Oh, wait, there's the alarm...it's a quarter after cocktail! Enjoy!

"Haters" Unite with the O'Riley Factor

Yo, why you hatin' b?

Before I begin, throughout this piece, you will randomly see the text phrase "Bill O'Riley transcends sub-urban"...please treat it as an annoying piece of code you would normally ignore in any other IT situation. Its use is simply a desperate means of attracting web hits.

My intent is to, perhaps, prove Bill O'Riley right on one account...explanation below.

I looked up from the computer a moment ago and noticed that Fox News was on...*shudder*. Completely accidental, I did not have control of the remote. I hopelessly reached for the remote control, digits flailing, but the laptop was too heavy. The bitter irony here is, living in my new location of Jakarta, I actually pay for my cable service (no more climbing telephone poles for me)...I pay to receive Fox News. - Bill O'Riley transcends sub-urban - There is actually a transaction that takes place - yes, voluntary exchange - that includes my being able to watch this programming (word choice intentional). Today's smattering of intelligence insulting banter was a predictable deluge of slander against the "liberal" media.

Bill O'Riley transcends sub-urban

The word "liberal" has become a popular tool of criticism, used by the political right to describe anyone who exhibits even a modicum of tolerance for anyone whose life style or political point of view differs from what Pat Robertson might slur between highballs and lines of coke off a 14-year old boy's bare ass. - Bill O'Riley transcends sub-urban - It's one of those inside jokes that took me a while to get, not because I'm an idiot, but because I'm not on the inside. I know people who take offense to this usage of the term.
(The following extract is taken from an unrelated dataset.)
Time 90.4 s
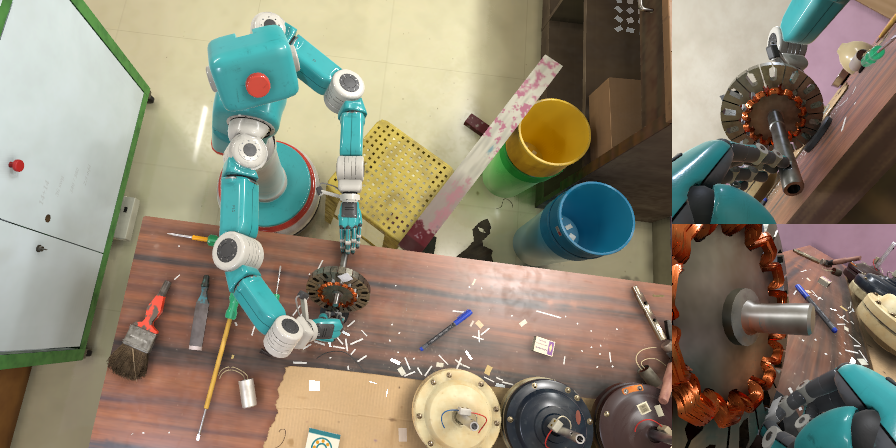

I've always found this interesting because such media is not directed to a general population, but a to demographic of people who explicitly identify with this brand of rhetoric.
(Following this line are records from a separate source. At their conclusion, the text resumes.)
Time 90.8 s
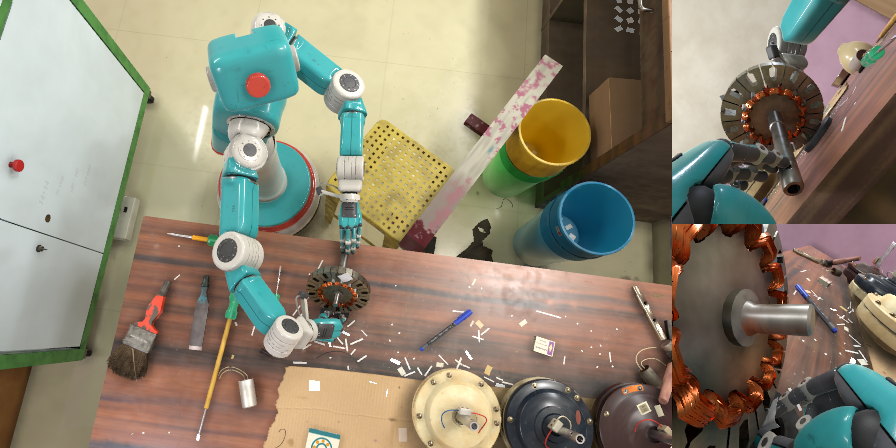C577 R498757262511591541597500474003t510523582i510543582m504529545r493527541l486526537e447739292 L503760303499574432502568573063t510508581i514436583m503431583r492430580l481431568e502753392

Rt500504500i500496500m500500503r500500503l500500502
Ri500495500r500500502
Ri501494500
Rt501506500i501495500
Bill O'Riley transcends sub-urban

I don't take offense for three reasons:
  1. These "liberals" they speak of are a little too far right for my own flavor. I'm a registered socialist...and even those green schmucks come off a little candy-assed for my taste.
  2. If I were listening to one of these programs, it was by accident and I deserve to be insulted.
  3. The root of the word liberal is "liberalism", an early 18th century brand of political-economic thought that most closely resembles the present "conservative" political right. Knowing this rather obscure bit of trivia, I even find self-proclaimed "liberals" a little silly...one of my own little inside jokes that nobody gets.
Bill O'Riley transcends sub-urban

The O'Riley Factor is apparently a rather popular show. I'm not sure if it amounts to dedicated viewers, or the addition of horrified passersby who can't tear their eyes from the bloody, twisted wreck of intellectual integrity displayed before them. Anywho, the phrase which caught my attention this evening was not "liberal", but the use of a current nomenclature of popular culture: Bill O'Riley, completely straight faced (not sure if I could even do it) replaced the word "liberal" with "hater". Upon hearing this, I looked up to see a picture of Al Franken as a radio show host with the tagline of "liberal media", or something like that. I promptly lost interest in delving deeper. However, I couldn't shake the "hater" comment...especially when he used it repeatedly throughout the segment while interviewing a communications professor from a respected university.

Bill O'Riley transcends sub-urban

So, how is Bill O'Riley right? Generally, intellectually arrogant people (like myself) have a rather grim outlook on the level of intelligence of the general population. I believe Grand Old Bill (B has a P sound in the Arabic language...another inside joke) feels much the same way. This is why he, and his "news" colleagues, devote such considerable effort to thought provoking dialogue and critical political commentary.

Bill O'Riley transcends sub-urban

I am of the belief that he thinks his audience is a touch slow, and I tend to agree. So, to better with those less literate, he's loosened his power tie just a little bit, turned his ball cap to the side, and started droppin' k-nowledge for all da shorties out there. Good job Bill. Way to honor those rating points.